Приходится уверенно залепить Гурину между ног острым носком туфли.

— Су-ка-а, — блеет Гурин, скрючиваясь.

Зато отпускает мою руку.

Я почти свободна!

Осталось только найти, где здесь фальшивая дверца в шкафу и выскользнуть!

Ну, а дальше…

Дальше я сделаю все, чтобы ни он, ни Санников меня не нашли!

— Чего мечешься? — мне буквально ударил в спину тяжелый тягучий голос.

Останавливая. Подчиняя. Заставляя коленки подгибаться сами собой.

— Душ ищешь? Не переживай, принцесса, у меня все есть.

Санников наступал, — вот прямо иначе и не скажешь.

Просто наступал на меня своим огромным телом, легко перешагнув через Гурина, как будто и не человек распластался у его ног.

Хотя — глядя на это лицо — дьявольски красивое, вот именно дьявольски — устрашающе, с порочной усмешкой, идеально-мужественное, — но такое, от которого хочется только отшатнуться, — становится понятно.

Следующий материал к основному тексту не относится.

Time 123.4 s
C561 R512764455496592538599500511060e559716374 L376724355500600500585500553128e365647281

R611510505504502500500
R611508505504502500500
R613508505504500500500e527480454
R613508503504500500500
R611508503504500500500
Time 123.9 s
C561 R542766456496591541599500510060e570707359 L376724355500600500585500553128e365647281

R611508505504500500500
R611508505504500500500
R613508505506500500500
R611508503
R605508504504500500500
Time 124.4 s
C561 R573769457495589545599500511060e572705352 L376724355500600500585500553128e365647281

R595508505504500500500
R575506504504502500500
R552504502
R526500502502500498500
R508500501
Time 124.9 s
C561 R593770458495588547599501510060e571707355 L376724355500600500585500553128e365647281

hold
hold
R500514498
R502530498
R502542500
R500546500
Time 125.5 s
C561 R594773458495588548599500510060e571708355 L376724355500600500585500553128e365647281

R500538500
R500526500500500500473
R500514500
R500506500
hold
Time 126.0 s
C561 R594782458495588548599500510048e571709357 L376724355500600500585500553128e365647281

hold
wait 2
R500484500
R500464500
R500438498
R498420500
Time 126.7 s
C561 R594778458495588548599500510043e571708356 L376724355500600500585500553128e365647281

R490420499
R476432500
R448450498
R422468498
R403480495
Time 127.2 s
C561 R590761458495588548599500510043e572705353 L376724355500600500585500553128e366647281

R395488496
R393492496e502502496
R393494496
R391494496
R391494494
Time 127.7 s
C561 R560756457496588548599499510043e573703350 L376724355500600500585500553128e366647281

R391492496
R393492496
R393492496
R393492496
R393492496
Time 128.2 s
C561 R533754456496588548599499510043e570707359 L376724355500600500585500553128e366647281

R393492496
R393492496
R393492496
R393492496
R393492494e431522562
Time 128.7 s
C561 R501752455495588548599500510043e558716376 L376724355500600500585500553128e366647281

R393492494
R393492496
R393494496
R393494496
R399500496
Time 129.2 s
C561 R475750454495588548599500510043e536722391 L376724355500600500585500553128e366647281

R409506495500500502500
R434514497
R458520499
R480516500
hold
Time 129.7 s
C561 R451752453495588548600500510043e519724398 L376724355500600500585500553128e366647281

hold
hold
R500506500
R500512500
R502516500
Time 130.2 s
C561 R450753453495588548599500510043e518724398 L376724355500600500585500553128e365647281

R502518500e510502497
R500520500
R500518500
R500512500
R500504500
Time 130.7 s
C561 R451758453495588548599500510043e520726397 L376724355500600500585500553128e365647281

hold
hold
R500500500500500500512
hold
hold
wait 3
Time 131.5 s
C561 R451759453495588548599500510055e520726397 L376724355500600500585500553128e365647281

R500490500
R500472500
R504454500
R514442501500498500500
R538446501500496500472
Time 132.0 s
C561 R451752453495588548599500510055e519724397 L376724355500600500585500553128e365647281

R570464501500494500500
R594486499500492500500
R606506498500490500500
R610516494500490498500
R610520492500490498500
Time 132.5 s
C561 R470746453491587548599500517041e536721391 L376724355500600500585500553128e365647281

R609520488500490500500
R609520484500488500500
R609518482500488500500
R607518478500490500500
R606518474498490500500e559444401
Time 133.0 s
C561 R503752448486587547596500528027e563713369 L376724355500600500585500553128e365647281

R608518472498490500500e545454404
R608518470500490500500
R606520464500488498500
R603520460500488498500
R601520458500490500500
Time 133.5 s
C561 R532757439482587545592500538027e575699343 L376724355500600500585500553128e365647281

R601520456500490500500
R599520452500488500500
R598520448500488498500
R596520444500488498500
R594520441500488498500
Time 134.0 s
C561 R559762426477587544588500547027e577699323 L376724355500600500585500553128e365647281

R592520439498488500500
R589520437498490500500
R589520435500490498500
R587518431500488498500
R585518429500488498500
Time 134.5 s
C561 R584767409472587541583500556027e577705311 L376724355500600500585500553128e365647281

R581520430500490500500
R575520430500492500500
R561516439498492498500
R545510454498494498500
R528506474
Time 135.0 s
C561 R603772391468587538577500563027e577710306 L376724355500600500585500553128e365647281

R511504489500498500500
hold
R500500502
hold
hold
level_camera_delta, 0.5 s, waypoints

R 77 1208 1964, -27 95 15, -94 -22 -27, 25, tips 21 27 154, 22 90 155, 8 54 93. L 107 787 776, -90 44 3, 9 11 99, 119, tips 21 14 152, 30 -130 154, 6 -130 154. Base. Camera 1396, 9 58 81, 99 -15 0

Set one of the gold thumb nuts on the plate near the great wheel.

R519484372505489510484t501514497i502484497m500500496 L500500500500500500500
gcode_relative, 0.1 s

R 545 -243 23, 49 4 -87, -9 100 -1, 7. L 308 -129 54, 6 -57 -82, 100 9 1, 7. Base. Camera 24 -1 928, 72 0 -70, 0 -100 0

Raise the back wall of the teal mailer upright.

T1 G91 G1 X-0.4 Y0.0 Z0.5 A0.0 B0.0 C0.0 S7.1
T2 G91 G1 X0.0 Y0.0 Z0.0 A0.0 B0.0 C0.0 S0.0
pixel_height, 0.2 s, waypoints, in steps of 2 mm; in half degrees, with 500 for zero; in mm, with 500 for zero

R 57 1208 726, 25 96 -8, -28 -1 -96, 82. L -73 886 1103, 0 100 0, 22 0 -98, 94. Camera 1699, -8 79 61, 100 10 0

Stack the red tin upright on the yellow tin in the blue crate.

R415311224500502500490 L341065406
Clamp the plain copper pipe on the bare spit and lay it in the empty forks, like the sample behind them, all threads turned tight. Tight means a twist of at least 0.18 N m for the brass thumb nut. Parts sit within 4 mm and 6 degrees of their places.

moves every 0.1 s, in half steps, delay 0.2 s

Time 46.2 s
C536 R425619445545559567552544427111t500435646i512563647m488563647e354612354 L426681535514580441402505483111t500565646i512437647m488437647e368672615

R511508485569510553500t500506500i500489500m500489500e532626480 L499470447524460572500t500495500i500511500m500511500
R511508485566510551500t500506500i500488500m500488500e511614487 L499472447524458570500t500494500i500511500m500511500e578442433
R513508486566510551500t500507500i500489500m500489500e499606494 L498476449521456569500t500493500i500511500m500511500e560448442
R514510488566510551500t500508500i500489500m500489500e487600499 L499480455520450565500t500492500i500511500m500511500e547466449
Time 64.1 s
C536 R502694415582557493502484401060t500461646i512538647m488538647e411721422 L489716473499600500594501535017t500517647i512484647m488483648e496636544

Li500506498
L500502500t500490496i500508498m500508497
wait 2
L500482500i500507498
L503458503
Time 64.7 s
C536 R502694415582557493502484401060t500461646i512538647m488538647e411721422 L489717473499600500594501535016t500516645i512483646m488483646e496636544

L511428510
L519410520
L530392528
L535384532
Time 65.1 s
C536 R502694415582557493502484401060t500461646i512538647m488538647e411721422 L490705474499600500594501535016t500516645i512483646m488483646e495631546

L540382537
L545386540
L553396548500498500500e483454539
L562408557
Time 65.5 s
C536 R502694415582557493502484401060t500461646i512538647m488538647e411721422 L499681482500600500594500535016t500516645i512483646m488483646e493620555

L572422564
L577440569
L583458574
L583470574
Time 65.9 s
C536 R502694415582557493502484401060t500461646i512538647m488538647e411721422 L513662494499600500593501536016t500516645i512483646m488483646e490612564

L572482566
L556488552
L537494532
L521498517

Люди для него — и есть мусор. Все, кроме него самого, великого и ужасного Станислава Санникова.

Он переступает через них, не глядя.

И не удивлюсь, если при этом еще и сворачивает головы тем, кто решится их поднять!

— Стас… — тихо роняю, прижимаясь спиной к той самой фальшивой створке шкафа — да, я ее таки нашла, но, увы, слишком поздно. — Прекрати это все. Отпусти меня. Ну — зачем я тебе, а?

Никто не поможет, — ни охрана, ни люди там, в зале.

Даже если учесть, что почти все они знают, кто я, — пусть, возможно, и не узнали сразу.